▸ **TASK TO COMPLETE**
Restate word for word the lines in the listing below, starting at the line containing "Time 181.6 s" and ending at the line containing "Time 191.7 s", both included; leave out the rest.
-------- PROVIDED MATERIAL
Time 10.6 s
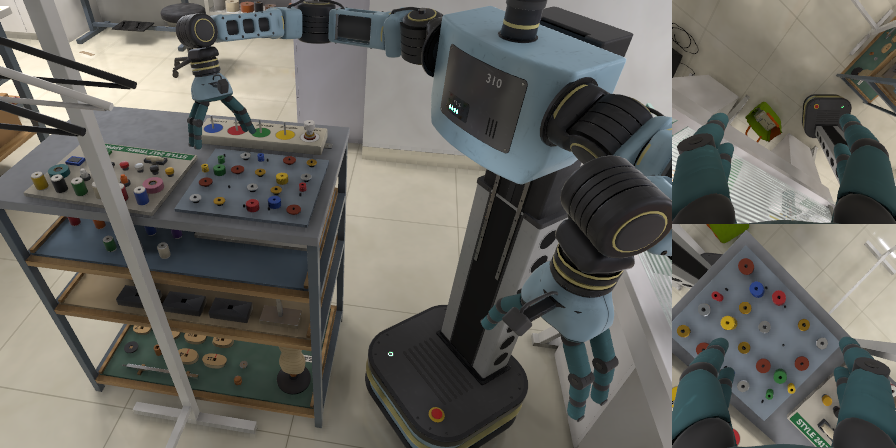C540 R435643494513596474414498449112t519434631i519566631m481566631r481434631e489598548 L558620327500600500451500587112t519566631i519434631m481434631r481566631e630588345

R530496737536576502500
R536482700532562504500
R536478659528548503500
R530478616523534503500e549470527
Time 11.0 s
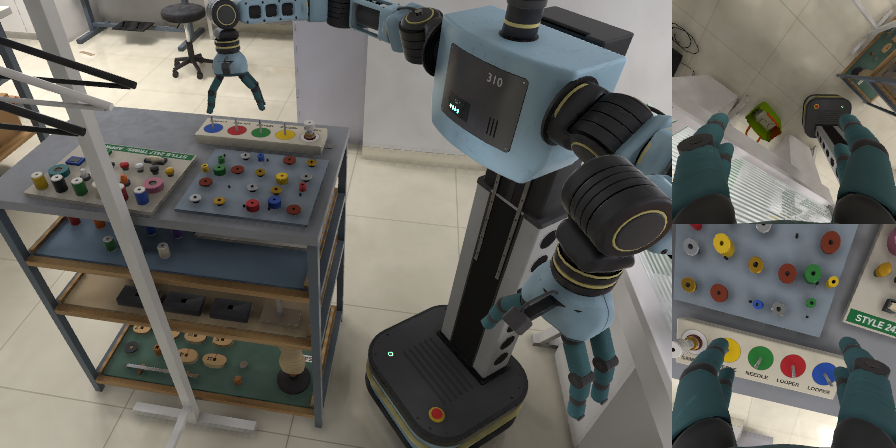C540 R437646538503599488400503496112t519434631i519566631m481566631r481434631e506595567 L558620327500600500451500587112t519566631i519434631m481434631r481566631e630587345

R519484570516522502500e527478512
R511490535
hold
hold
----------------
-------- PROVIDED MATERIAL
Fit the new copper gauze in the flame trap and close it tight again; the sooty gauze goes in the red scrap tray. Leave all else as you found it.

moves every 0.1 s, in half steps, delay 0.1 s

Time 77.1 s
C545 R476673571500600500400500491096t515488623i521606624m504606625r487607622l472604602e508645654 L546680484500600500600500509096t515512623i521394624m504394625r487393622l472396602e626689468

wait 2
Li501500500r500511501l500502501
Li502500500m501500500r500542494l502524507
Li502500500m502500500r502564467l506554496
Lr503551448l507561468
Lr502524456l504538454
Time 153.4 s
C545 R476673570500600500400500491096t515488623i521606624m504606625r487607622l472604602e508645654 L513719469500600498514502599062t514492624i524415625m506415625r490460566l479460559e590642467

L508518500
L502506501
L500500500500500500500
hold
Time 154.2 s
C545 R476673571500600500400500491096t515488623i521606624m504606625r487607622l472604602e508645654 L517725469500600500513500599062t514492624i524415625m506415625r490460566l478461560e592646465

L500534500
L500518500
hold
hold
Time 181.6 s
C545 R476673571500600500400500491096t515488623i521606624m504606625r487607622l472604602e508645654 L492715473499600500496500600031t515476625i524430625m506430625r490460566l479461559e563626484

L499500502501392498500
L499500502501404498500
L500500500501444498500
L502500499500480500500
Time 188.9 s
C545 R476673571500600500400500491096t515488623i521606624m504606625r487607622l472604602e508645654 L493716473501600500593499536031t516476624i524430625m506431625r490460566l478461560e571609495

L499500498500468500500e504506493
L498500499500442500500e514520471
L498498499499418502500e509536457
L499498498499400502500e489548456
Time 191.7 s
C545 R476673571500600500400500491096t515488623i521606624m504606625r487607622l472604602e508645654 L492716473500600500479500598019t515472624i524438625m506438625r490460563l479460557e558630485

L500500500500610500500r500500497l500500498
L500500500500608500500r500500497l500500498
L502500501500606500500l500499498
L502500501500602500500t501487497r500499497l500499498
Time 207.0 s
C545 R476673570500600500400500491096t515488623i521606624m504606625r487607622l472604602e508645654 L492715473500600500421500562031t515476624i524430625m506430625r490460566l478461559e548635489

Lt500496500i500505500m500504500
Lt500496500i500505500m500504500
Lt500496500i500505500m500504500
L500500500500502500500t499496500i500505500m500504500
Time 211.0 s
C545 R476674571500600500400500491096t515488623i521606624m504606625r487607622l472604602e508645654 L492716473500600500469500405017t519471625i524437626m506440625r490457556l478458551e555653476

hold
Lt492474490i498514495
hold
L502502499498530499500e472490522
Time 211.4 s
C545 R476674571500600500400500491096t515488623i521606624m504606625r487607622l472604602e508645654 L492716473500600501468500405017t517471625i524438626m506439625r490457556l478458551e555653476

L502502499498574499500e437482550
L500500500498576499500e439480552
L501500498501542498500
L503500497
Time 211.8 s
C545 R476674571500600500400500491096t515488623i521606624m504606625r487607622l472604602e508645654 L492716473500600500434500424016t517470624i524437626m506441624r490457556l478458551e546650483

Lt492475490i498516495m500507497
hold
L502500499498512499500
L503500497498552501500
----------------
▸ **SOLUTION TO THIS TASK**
Time 181.6 s
C545 R476673571500600500400500491096t515488623i521606624m504606625r487607622l472604602e508645654 L492715473499600500496500600031t515476625i524430625m506430625r490460566l479461559e563626484

L499500502501392498500
L499500502501404498500
L500500500501444498500
L502500499500480500500
Time 188.9 s
C545 R476673571500600500400500491096t515488623i521606624m504606625r487607622l472604602e508645654 L493716473501600500593499536031t516476624i524430625m506431625r490460566l478461560e571609495

L499500498500468500500e504506493
L498500499500442500500e514520471
L498498499499418502500e509536457
L499498498499400502500e489548456
Time 191.7 s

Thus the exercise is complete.